Тогда цепь размотается! И увлечет всех в пучину. Как хорошо ни была замаскирована их организация, она все же состояла из людей, правда — решительных и готовых идти навстречу любой опасности. Однако там, в отрезанных от лагеря камерах карцера, царили другие законы. Там человек был наедине с самим собой, а кто может сказать о себе, что, несмотря на телесные и душевные пытки, он останется тверд как железо и не превратится в жалкую тварь, в истерзанный ком человеческой плоти, в котором перед лицом страшной боли и неизбежной мучительной смерти не возобладает голая жажда жизни и не окажется сильнее воли и мужества? Каждый из них давал клятву скорее умереть, чем совершить предательство. Но соблюдение клятвы зависит от духовной силы человека, которую трудно определить заранее.
Быть может, уже в эту минуту Гефель лежит изувеченный в камере, с душевным трепетом думает о жене и детях и, слабея, называет одно-единственное имя, имя, которое он, возможно, считает не столь важным. И вот цепь начинает разматываться.
Кто из тысячи членов групп Сопротивления может с уверенностью сказать, что там, в камере, у него окажется достаточно сил, чтобы выстоять до конца?

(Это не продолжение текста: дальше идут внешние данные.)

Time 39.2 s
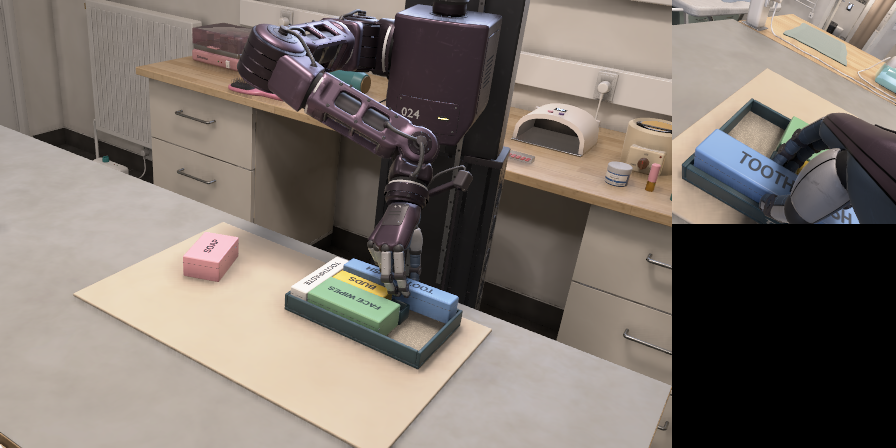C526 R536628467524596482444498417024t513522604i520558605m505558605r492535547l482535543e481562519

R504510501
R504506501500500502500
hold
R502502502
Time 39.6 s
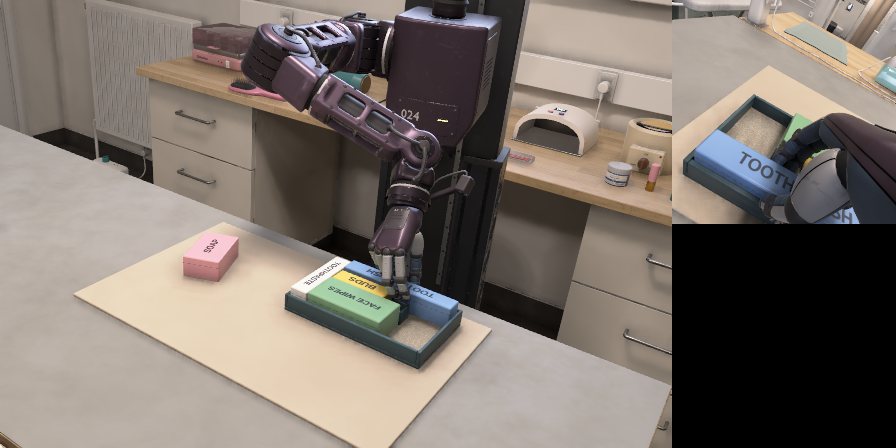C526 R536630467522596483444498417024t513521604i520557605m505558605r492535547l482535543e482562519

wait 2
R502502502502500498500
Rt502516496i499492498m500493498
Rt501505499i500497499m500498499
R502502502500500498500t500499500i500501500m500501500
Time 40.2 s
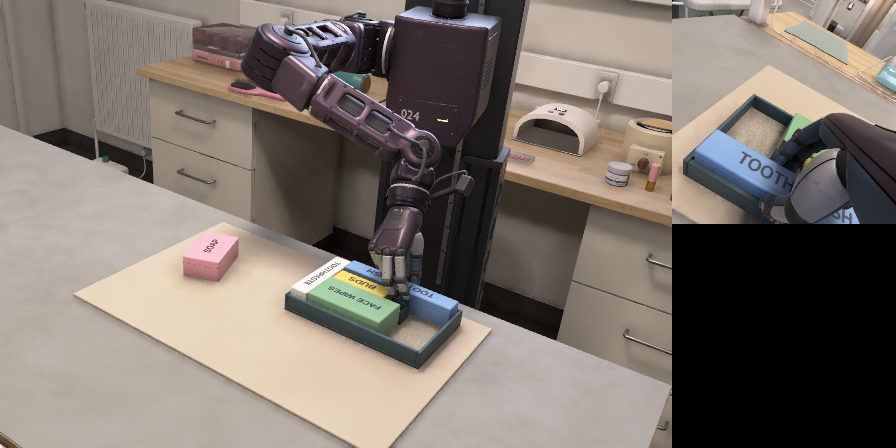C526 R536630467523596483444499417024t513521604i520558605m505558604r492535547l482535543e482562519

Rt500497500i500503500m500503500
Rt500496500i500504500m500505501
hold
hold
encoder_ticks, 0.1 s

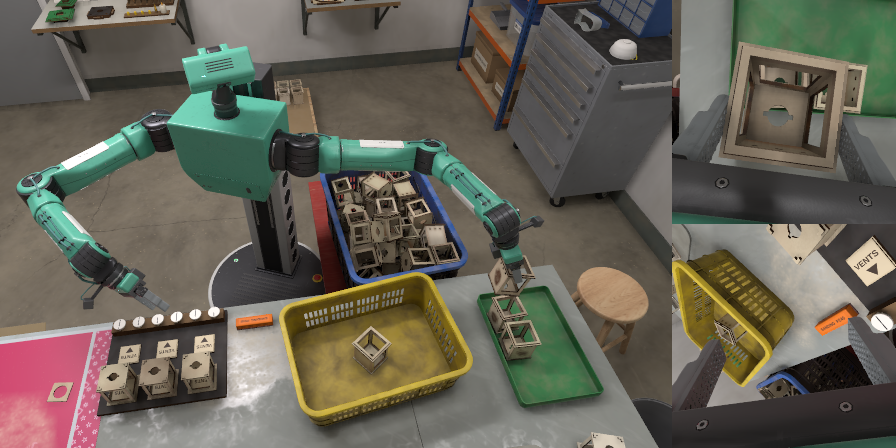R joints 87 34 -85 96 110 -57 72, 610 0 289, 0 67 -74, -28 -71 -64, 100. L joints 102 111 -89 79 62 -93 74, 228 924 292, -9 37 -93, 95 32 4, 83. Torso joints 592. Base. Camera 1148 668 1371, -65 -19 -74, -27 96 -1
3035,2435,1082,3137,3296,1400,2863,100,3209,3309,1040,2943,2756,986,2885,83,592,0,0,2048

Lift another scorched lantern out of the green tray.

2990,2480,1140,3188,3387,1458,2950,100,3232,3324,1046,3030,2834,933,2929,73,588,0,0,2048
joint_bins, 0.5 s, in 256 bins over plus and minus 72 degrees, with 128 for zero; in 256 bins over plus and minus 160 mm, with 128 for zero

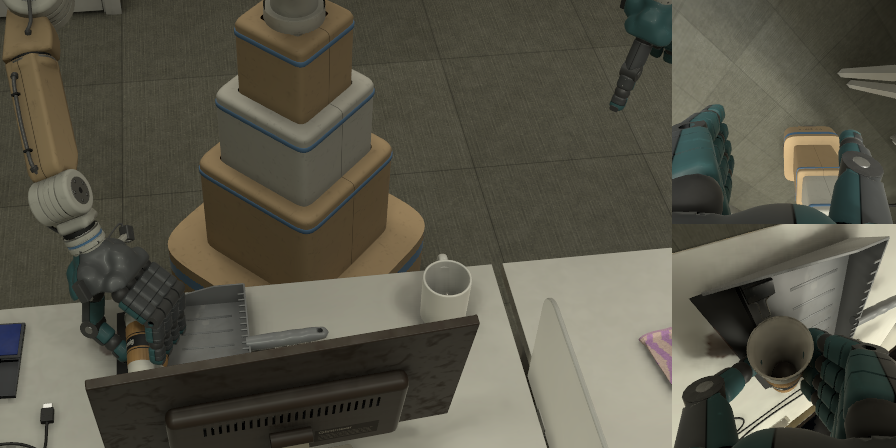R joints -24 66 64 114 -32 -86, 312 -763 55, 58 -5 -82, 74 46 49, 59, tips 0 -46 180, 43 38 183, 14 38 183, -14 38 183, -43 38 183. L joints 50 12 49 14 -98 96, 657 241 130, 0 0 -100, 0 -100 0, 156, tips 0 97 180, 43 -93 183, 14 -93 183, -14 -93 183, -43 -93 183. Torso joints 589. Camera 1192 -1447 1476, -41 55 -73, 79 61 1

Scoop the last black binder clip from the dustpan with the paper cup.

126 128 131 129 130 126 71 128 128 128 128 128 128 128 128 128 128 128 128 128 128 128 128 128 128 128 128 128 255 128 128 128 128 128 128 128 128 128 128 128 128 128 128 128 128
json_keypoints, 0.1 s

— Провал вполне возможен, — прошептал Бохов. Богорский, молча глядевший в одну точку, вздрогнул.
Потом печально улыбнулся, как бы отметая путаницу неспокойных мыслей и преодолевая минутную слабость.
— Что будет, — тихо произнес он, — мы не знаем. Мы еще ничего не знаем.
Лицо Бохова потемнело.
— Мы должны доверять Гефелю, — сказал Богорский.

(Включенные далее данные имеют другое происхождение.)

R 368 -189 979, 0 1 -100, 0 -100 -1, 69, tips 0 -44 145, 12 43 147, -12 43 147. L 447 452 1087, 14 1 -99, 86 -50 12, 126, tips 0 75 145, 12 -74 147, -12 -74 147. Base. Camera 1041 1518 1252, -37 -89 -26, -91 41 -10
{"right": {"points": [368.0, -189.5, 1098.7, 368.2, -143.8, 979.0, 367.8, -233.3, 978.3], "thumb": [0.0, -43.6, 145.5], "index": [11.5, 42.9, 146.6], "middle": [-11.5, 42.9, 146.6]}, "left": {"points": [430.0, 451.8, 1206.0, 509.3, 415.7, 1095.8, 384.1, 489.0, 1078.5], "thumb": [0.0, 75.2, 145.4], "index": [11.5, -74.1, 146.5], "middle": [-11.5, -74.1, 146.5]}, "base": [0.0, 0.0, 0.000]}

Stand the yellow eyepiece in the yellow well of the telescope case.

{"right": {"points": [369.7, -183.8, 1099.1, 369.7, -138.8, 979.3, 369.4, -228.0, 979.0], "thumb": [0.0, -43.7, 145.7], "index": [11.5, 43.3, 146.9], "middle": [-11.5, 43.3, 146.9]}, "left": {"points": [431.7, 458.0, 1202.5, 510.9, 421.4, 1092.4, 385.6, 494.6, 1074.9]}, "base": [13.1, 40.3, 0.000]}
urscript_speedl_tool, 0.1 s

— Доверять, доверять! Ты так уверен, что он выдержит?
Богорский поднял брови.
— Разве ты можешь знать это обо мне? Или о себе? Или о других?
Бохов недовольно отмахнулся от жестоких вопросов. Конечно, никто этого о себе не знает. Вот потому-то Гефелю и не следовало впутываться в историю с ребенком. С самого начала. Ну, а что вышло? Сперва он прячет ребенка у себя, потом совершает грубое нарушение дисциплины, а теперь сидит в карцере и… и…
— Ты тоже допустил здесь ошибку.
— Я?.. — вспыхнул Бохов. — При чем тут я?
— Ты говоришь, это не твое дело, это дело Гефеля.
— Ну и что? — защищался Бохов. — Разве я не дал Гефелю указание убрать ребенка из лагеря?
— Кто это сказал? Твое сердце это сказало?
Бохов в ужасе всплеснул руками.
— Ради бога, Леонид, к чему ты клонишь? Разве мало того, что Гефель, послушавшись голоса сердца, сбился с пути? А теперь ты требуешь, чтобы я…
— Нехорошо, очень нехорошо! — Богорский в раздражении наморщил лоб. — Ты сделал ошибку от ума, а Гефель — от сердца. Голова Герберта и сердце Андре действовали врозь. И это нехорошо.
Бохов не возражал. Ему были чужды рассуждения, которыми руководит чувство. Он сердито бросил в кучу принесенные им вещи и с угрюмым видом слушал упреки Богорского.